A.Sekhri*, orcid.org/0009-0000-5367-9123, Laboratory of Materials Technology and Process Engineering (LTMGP), University of Bejaia, Bejaia, Algeria

L.Mahtout, orcid.org/0009-0005-2664-954X, Laboratory of Materials Technology and Process Engineering (LTMGP), University of Bejaia, Bejaia, Algeria

A.Bouzidi, orcid.org/0000-0002-4616-6896, Electrical Engineering Laboratory (LGE), University of Bejaia, Bejaia, Algeria

N.Bouzidi, orcid.org/0000-0002-9154-5895, Laboratory of Materials Technology and Process Engineering (LTMGP), University of Bejaia, Bejaia, Algeria

M.Ferfar, orcid.org/0000-0002-2028-5213, Environmental Research Center, Annaba, Algeria

* Corresponding author e-mail: This email address is being protected from spambots. You need JavaScript enabled to view it.

повний текст / full article

Naukovyi Visnyk Natsionalnoho Hirnychoho Universytetu. 2024, (1): 105 - 113

https://doi.org/10.33271/nvngu/2024-1/105

Abstract:

Purpose. To remove of basic textile dye Azucryl Red (AR) from aqueous solutions using hyper-aluminous kaolins from Charente deposits (France) in natural and calcined states.

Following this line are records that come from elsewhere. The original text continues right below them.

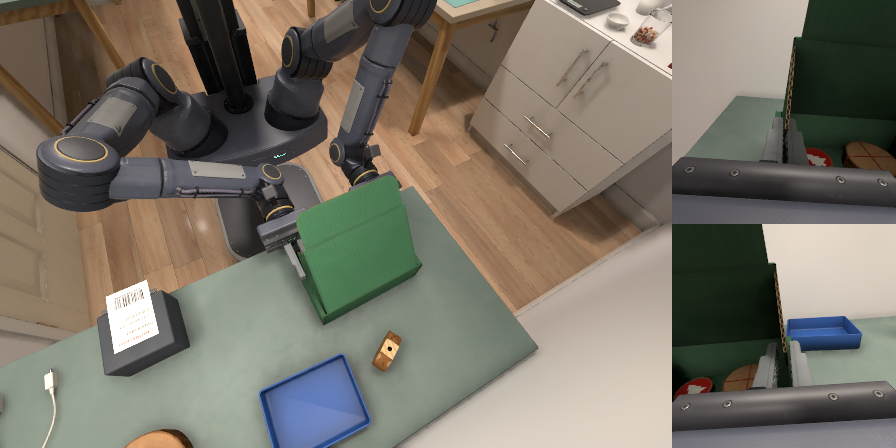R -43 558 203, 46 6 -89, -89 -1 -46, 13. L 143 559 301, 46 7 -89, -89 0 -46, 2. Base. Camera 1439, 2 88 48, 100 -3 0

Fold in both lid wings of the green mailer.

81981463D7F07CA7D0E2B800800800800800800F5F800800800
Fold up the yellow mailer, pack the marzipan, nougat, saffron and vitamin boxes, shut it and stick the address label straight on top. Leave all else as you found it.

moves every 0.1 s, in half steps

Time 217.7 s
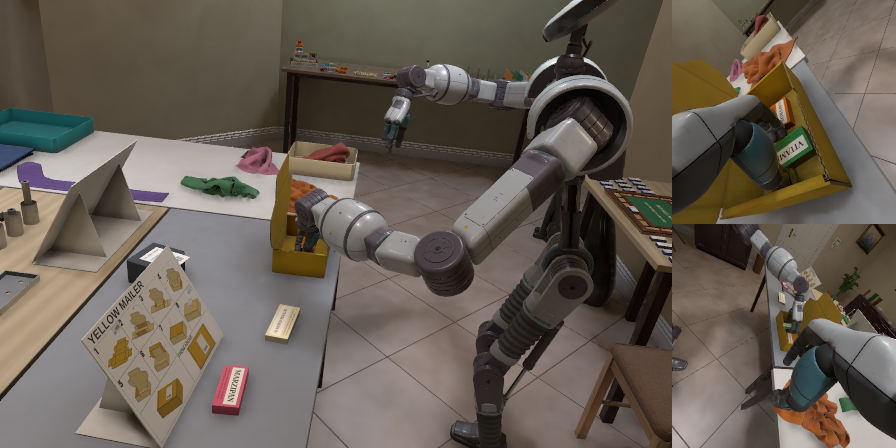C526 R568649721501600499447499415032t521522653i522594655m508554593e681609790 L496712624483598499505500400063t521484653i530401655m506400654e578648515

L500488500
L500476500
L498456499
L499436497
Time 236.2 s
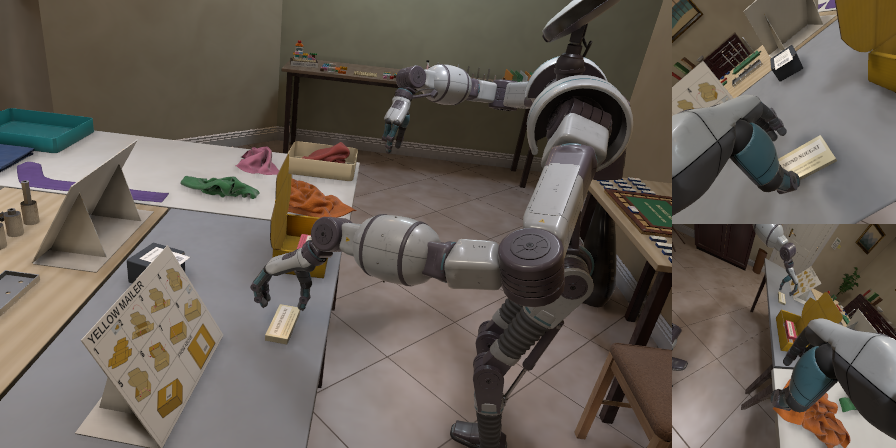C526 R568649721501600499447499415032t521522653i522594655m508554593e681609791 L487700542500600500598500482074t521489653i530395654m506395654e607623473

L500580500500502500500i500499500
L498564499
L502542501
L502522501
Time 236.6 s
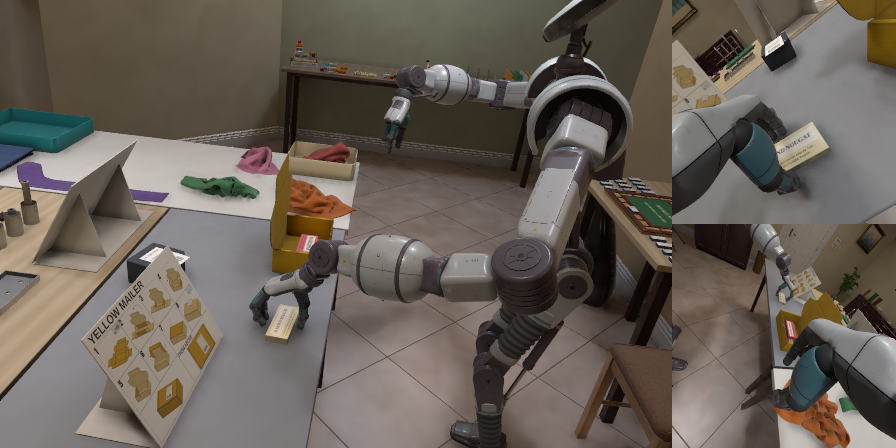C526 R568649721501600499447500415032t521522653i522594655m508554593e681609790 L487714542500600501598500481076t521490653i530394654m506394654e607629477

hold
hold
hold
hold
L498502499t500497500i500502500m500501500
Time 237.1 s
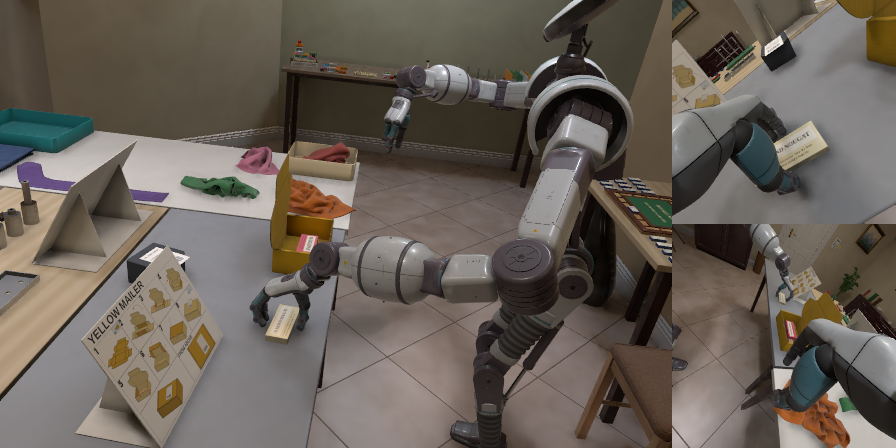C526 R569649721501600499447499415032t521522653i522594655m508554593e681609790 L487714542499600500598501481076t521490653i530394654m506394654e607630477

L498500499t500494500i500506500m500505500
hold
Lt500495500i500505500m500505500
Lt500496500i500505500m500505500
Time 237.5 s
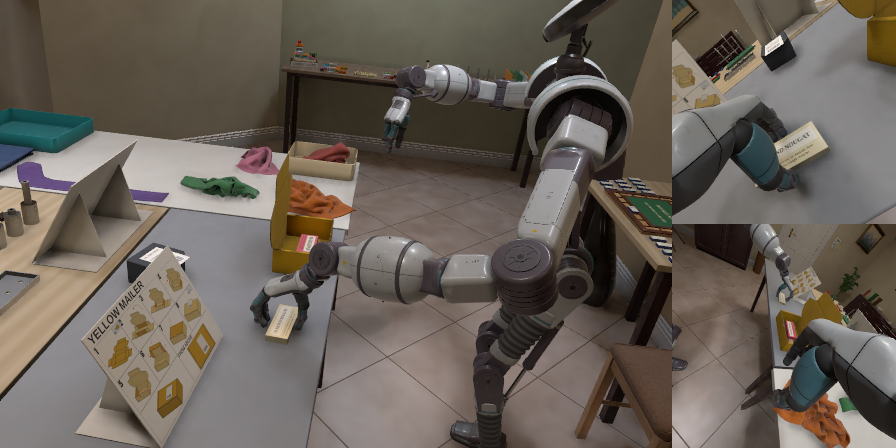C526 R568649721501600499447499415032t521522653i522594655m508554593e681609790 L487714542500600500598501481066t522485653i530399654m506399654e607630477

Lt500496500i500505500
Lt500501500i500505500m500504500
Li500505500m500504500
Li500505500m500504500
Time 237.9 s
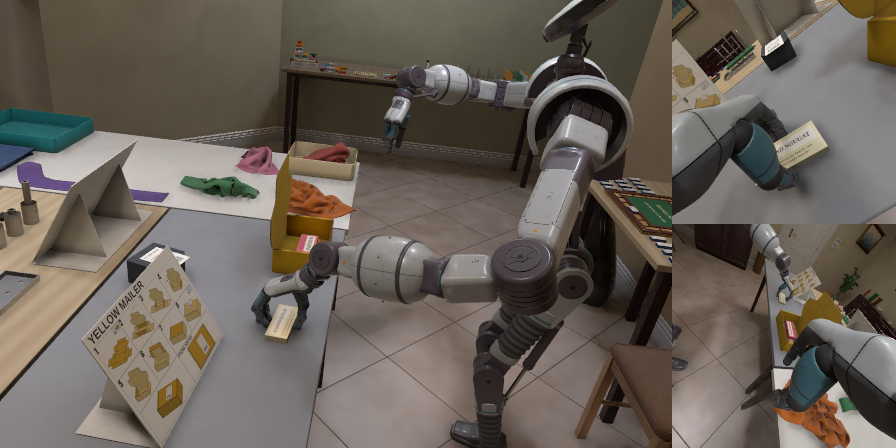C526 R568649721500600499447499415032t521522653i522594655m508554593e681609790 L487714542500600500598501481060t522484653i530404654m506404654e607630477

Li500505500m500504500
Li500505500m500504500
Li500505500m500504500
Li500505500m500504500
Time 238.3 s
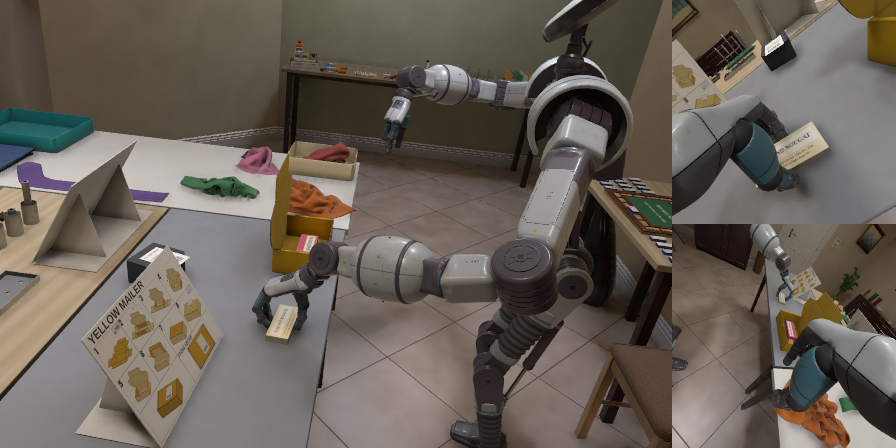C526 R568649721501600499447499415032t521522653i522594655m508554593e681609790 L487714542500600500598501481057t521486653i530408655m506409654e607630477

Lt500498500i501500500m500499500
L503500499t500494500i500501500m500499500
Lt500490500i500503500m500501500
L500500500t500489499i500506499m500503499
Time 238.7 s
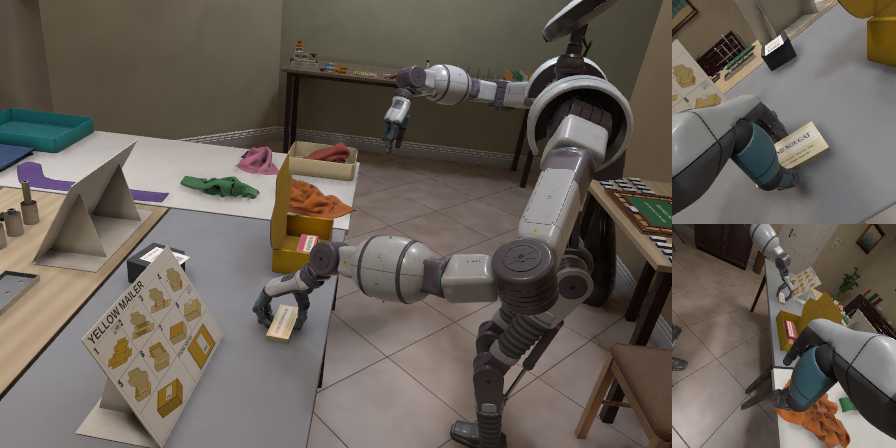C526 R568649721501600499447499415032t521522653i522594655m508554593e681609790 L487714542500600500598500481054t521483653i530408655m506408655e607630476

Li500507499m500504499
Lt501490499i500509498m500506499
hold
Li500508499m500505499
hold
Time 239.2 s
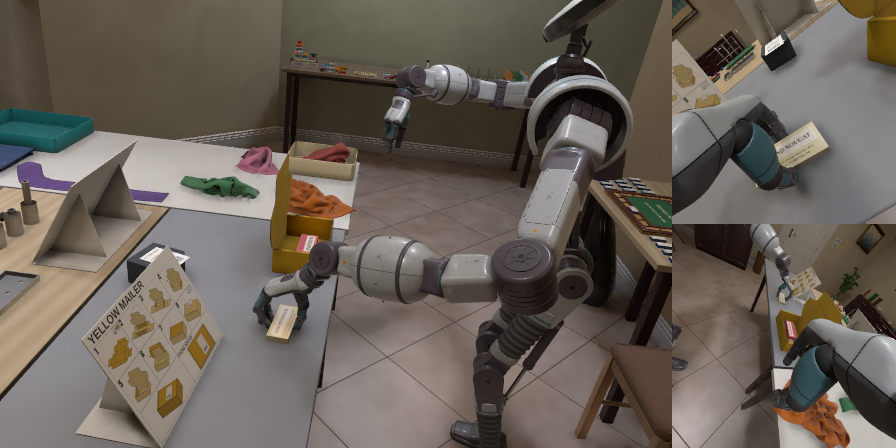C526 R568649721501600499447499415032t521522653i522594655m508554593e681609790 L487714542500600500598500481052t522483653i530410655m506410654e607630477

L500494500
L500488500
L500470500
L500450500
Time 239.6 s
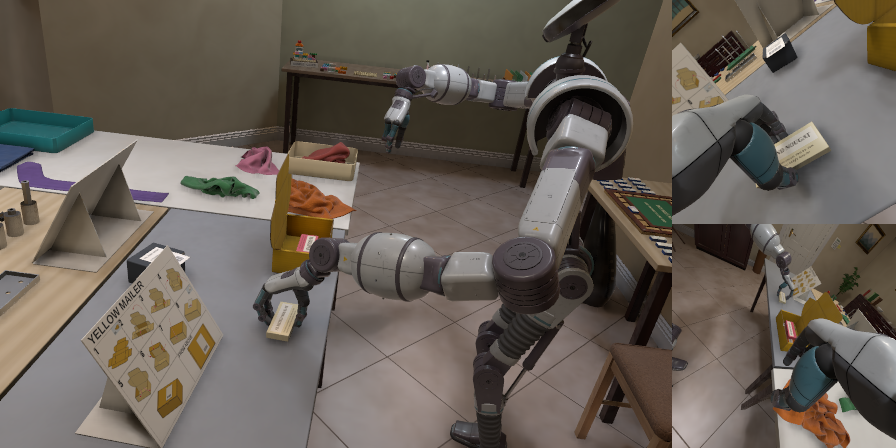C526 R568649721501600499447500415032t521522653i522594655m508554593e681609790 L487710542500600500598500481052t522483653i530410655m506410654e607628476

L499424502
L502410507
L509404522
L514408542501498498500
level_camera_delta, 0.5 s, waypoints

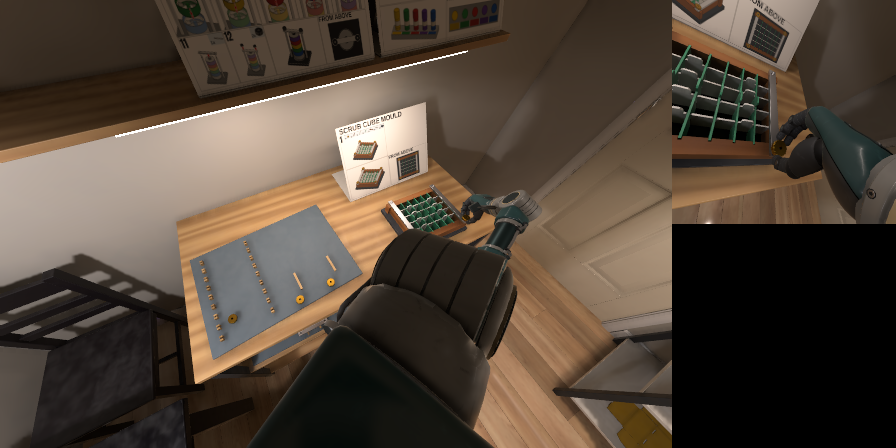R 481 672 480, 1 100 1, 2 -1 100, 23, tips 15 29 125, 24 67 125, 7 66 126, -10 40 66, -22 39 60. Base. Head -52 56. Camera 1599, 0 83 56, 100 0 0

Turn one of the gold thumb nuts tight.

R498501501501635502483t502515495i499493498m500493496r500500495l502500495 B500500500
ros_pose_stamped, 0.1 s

Methodology. Batch interactive parameter pH, pH_pzc contact time, dye concentration, adsorbent loading and temperature are taken to obtain optimums for the AR adsorption process in natural and calcined kaolin named respectively Kca, Kcm, Ckca, and Ckcm.

Findings. The adsorption equilibrium was established in 7 min while the second-order kinetic model better described the adsorption kinetics for all kaolins with the chemisorption process. The adsorption isotherm of the results obtained corresponds better to the Langmuir model. The maximum quantity retained was 67.97 and 73.38 mg/g respectively for Kcm and Kca samples. Moreover, in the calcined state, the maximum quantity retained was 76.66 and 75.64 mg/g respectively for the calcined kaolin CKcm and CKca samples for a temperature of 298 K and pH = 6. The thermodynamic nature of the adsorption process was determined by calculating H, S and G° values. The positive value of H° confirms the fact that adsorption is endothermic spontaneous which is enhanced at higher temperatures.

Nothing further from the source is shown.